Après tout ce qu’on a pu lire sur ce blog, voici encore deux témoignages qui nous viennent directement de Turquie.
Le premier témoignage émane de notre ami Kalten, lecteur de Parlons Foot, qui faisait partie des 600 supporters suisses présent dans les tribunes du stade « Sükrü Saraçoglu ». Saisissant!
Deuxième témoignage celui de Lizard King, turc d’Istanbul, dont le commentaire avait déjà été mis en avant mais qui a été traduit par les soins de Ol (la version originale se trouve là).
Voilà donc encore deux témoignages qui je le souhaite très fortement vont clore le « dossier Suisse-Turquie » sur Parlons Foot!!! tout du moins jusqu’à ce que les délégués de la FIFA rendent leur rapport et qu’une décision soit prise.
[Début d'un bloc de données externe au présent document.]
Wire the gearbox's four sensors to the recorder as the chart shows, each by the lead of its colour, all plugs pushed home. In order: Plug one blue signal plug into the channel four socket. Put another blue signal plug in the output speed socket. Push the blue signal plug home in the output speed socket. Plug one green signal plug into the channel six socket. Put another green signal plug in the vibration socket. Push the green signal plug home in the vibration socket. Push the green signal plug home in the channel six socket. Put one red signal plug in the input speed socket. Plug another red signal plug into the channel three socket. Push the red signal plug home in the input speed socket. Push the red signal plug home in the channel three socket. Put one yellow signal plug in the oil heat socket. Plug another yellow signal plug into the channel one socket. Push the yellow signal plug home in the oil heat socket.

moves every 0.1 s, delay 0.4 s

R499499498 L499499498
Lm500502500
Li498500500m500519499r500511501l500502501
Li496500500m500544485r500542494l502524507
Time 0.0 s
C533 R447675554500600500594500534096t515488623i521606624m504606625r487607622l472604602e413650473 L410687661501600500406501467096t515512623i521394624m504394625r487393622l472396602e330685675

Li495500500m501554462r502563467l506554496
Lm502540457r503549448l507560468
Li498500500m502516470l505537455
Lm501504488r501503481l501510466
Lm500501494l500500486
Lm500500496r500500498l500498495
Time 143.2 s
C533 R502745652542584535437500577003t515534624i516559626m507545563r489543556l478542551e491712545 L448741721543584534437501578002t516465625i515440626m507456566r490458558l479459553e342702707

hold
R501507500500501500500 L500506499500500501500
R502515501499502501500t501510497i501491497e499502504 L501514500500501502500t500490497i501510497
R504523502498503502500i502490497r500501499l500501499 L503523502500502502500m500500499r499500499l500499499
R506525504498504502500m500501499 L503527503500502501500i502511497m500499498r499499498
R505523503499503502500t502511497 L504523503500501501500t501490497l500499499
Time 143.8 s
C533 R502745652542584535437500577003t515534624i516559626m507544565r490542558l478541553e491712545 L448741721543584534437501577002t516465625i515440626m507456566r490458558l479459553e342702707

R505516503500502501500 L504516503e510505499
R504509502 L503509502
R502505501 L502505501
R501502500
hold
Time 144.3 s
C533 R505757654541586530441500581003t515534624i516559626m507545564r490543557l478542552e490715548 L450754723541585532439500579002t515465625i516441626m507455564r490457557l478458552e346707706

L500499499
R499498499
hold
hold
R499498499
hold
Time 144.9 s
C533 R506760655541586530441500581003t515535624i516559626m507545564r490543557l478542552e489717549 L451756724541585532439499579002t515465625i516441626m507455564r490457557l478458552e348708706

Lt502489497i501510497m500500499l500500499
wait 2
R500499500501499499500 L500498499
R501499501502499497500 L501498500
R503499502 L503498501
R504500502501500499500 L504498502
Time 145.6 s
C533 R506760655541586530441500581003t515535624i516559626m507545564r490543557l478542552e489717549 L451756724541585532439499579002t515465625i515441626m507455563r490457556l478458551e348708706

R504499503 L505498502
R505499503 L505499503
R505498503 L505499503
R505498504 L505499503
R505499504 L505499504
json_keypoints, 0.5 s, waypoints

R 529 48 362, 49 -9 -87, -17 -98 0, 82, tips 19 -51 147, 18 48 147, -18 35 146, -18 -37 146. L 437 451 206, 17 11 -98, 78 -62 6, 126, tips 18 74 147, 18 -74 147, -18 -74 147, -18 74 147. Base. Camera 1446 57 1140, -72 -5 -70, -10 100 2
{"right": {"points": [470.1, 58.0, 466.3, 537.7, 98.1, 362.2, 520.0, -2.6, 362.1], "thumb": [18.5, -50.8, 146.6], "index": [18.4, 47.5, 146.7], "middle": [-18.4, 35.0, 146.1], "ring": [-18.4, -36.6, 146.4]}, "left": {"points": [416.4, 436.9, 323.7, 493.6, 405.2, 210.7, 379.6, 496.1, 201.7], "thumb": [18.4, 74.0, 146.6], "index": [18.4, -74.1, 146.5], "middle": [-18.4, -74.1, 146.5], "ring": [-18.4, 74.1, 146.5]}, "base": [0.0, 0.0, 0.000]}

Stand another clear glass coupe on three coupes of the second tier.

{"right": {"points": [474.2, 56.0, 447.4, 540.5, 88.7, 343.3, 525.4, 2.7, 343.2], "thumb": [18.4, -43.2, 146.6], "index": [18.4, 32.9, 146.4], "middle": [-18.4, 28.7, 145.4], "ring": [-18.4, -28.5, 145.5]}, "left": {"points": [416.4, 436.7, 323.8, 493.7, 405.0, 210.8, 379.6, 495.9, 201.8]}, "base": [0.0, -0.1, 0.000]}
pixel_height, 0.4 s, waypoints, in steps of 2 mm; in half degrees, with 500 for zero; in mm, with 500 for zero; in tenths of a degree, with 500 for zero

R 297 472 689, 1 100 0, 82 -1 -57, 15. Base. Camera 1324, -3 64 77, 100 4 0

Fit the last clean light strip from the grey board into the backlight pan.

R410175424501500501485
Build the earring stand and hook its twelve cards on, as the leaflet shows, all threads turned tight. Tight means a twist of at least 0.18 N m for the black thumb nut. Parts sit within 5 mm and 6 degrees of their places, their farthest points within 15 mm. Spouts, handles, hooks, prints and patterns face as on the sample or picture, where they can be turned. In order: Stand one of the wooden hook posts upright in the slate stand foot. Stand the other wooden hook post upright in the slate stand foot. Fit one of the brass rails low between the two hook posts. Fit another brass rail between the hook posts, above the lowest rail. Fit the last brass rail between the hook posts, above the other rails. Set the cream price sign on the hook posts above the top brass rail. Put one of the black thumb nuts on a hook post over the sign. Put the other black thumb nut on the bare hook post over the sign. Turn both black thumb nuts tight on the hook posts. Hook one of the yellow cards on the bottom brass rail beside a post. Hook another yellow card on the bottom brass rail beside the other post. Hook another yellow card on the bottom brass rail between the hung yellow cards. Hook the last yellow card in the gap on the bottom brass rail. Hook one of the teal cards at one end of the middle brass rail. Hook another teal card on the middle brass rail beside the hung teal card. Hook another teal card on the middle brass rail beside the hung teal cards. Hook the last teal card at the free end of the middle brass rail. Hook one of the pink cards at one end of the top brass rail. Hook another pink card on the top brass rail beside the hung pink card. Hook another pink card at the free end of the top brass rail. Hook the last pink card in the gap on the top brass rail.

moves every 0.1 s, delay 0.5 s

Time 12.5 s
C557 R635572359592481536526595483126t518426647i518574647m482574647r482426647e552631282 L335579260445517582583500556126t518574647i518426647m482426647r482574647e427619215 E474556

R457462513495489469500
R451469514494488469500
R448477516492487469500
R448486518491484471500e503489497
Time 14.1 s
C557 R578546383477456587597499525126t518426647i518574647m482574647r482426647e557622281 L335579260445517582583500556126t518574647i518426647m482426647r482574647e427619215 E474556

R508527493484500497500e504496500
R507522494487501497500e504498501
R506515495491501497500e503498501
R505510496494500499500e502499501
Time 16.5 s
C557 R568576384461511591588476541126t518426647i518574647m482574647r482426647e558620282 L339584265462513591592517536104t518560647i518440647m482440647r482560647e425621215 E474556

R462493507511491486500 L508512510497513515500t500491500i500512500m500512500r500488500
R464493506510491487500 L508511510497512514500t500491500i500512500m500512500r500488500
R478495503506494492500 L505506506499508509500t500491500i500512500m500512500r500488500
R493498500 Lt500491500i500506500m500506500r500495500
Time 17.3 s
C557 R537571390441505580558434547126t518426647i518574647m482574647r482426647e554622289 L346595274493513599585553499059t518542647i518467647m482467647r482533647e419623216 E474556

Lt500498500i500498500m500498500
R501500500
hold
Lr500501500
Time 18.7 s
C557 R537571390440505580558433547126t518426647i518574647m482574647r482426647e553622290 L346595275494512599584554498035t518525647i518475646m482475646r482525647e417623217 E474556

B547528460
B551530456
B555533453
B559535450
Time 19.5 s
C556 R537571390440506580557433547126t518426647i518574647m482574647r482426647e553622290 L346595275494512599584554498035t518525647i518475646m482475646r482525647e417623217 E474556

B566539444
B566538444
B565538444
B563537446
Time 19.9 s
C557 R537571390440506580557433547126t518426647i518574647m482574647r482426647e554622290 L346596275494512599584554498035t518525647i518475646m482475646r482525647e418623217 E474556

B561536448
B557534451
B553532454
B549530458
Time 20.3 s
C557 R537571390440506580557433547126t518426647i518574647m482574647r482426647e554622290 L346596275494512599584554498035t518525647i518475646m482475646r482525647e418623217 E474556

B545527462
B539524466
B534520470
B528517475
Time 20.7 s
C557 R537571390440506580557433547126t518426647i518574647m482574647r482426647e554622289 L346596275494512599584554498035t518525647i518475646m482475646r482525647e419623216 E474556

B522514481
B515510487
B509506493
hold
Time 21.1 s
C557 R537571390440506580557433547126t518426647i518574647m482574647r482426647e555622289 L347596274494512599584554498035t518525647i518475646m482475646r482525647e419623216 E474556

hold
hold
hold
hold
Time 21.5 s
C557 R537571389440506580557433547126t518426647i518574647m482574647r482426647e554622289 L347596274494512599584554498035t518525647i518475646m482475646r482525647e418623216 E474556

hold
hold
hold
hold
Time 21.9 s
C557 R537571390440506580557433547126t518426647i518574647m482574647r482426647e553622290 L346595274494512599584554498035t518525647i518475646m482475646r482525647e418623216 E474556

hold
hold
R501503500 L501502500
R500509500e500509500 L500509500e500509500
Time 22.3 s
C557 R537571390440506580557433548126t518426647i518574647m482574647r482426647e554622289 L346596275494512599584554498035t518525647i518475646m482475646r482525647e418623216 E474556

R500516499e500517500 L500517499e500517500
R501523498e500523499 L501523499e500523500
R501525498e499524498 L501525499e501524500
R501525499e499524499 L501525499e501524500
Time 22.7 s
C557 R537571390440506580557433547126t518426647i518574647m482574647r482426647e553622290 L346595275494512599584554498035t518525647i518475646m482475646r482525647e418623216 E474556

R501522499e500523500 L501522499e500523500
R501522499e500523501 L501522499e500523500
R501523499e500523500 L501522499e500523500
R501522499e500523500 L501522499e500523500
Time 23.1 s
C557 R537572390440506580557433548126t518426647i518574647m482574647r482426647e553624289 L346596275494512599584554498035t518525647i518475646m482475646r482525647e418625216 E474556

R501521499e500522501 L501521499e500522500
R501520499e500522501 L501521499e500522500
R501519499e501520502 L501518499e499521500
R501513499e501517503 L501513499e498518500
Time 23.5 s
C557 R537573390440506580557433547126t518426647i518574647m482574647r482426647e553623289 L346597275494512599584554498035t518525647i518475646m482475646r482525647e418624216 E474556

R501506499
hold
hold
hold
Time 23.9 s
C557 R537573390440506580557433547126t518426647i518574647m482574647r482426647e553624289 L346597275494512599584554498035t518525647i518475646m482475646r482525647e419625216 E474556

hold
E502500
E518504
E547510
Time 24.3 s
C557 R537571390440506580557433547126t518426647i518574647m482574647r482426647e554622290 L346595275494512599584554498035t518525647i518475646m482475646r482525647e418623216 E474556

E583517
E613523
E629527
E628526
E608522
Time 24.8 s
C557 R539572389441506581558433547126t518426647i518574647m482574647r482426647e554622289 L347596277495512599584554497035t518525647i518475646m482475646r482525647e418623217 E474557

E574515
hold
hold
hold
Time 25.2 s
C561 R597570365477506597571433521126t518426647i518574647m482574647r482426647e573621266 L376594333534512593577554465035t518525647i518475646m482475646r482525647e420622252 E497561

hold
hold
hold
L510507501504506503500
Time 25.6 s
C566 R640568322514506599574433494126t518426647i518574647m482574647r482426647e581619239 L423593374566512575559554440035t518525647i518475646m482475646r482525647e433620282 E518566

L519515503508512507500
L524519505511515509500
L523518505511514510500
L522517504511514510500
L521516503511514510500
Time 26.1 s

De toute façon tout a été dit! et beaucoup de n’importe quoi! Jeje
Mercredi soir au « Sükrü Saraçoglu », stade du Fenerbahçe !
Récit d’un supporter helvétique de retour de l’enfer…
Je vous fais part ici de mon « aventure » turque pour vous donner le point de vue d’un des 600 supporters suisses à avoir fait le déplacement… Car sur ce blog et dans la presse en général on a beaucoup parlé des événements terribles arrivés aux joueurs à la fin du match, mais je n’ai pas encore pu lire un récit émanant de notre camp retranché…
Tout d’abord je dois dire que la ville d’Istanbul est fantastique ! Une merveille à découvrir plus longuement que dans le cadre d’un déplacement de supporter. Les Turcs rencontrés mardi soir et mercredi dans la journée ont tous été accueillants et sympathiques! Dès que nous leur dissions que nous étions Suisses, ils rigolaient et nous chambraient un peu mais toujours dans le respect, qui était pour ma part mutuel !!
Franchement, ça partait très très bien… Et c’est par une bonne grosse noce mardi soir que de nombreux supporters de la nati ont commencé leur séjour… (Je salue les Vaudois et autres Valaisans rencontrés à 5h du mat’ dans une échoppe à Kebab du côté de Tacsim)! Mercredi 18h déplacement chaotique (à cause des bouchons) pour Fenerbahçe… A 30min du coup d’envoi notre car parvient à approcher le stade. Grosse impression en voyant les milliers de supporters turcs se presser aux portes d’entrée. Le car fait le tour du stade pour rejoindre le plus proche possible notre accès au stade. Là les Turcs ont bien compris qui nous étions et nous avons essuyé insultes, coups dans le car et divers projectiles. Le ton est donné! Le car s’arrête devant la porte d’accès (ouf !) et nous pouvons accéder à nos places par un endroit sécurisé par des dizaines de policiers…
ENORME !! 55′000 supporters chauffés à blanc par un speaker déchaîné et des musiques traditionnelles avec un énorme volume sonore!! Notre bloc est séparé des Turcs par une barrière et 2 cordons d’une vingtaine de policiers (avec casque, matraque et bouclier) à env. 20m!!! Le bruit est ahurissant et comme à la TV, nous n’avons pas entendu l’hymne national Suisse!
0-1, penalty… Aie… Dans notre camp on est presque inquiet de la tournure… car après une manifestation de joie relativement réduite par rapport à la tension les premiers objets en tout genre nous tombent dessus.. et jusqu’à une fusée-fumigène allumée…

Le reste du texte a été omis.